Aberrant B7-H4 expression in
cancer tissues serves as a novel prognostic
biomarker for poor survival in patients with
cancer. However, the factor(s) that induce
cancer cell-associated B7-H4 remain to be fully elucidated. We herein demonstrate that
hypoxia upregulates B7-H4 transcription in primary CD138(+)

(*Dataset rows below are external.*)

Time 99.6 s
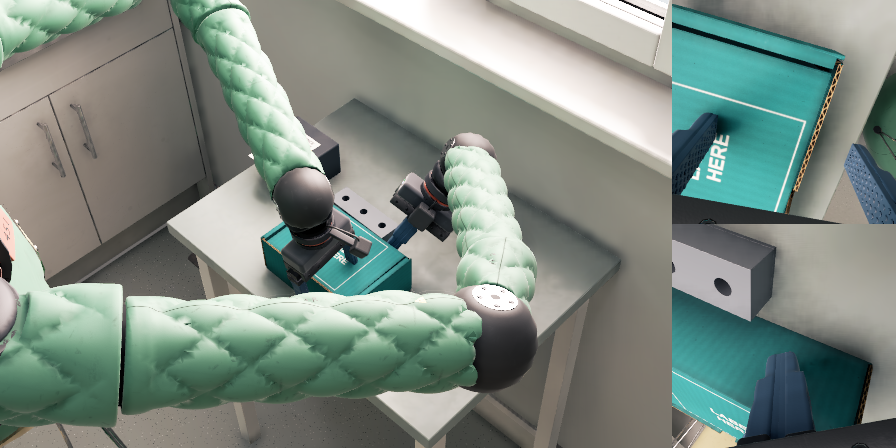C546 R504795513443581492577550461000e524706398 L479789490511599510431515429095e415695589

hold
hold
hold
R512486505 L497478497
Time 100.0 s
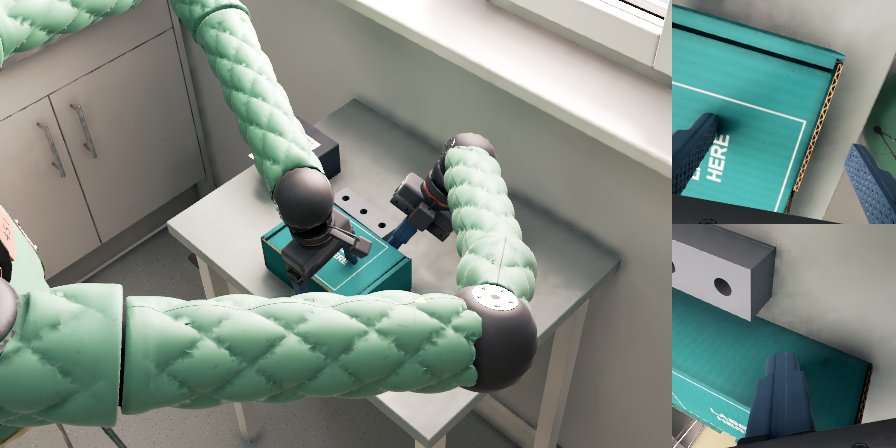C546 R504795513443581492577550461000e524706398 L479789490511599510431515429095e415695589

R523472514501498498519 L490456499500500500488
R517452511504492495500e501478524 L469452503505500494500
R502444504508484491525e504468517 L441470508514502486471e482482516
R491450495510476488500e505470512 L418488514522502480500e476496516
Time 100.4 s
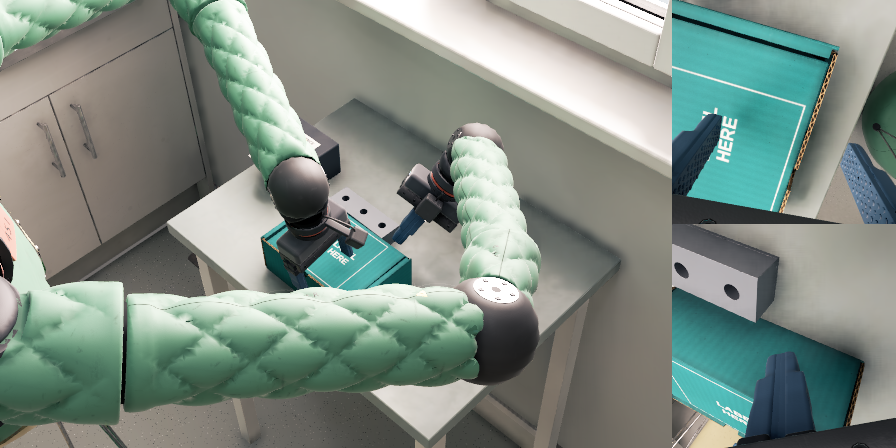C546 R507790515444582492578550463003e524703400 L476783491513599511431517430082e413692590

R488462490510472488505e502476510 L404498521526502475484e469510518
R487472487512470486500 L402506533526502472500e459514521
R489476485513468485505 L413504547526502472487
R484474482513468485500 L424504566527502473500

multiple myeloma cells and
cancer cell lines. In support of this finding, analysis of the
Multiple Myeloma Genomics Portal (
MMGP) data set revealed a positive correlation between the
mRNA expression levels of B7-H4 and the endogenous
hypoxia marker carbonic anhydrogenase 9.
Hypoxia-induced B7-H4 expression was detected in the cytoplasm, but not in
cancer cell membranes.
Chromatin immunoprecipitation analysis demonstrated binding of
hypoxia-inducible factor-1α (HIF-1α) to proximal
hypoxia-response element (HRE) sites within the B7-H4 promoter. Knockdown of HIF-1α and pharmacological inhibition of HIF-1α diminished B7-H4 expression. Furthermore, knockdown of cytoplasmic B7-H4 in MCF-7 decreased the S-phase cell population under
hypoxia. Finally,
MMGP analysis revealed a positive correlation between the transcript levels of B7-H4 and proliferation-related genes including MKI67, CCNA1, and Myc in several patients with
multiple myeloma. Our results provide insight into the mechanisms underlying B7-H4 upregulation and its role in
cancer cell proliferation in a hypoxic tumor microenvironment.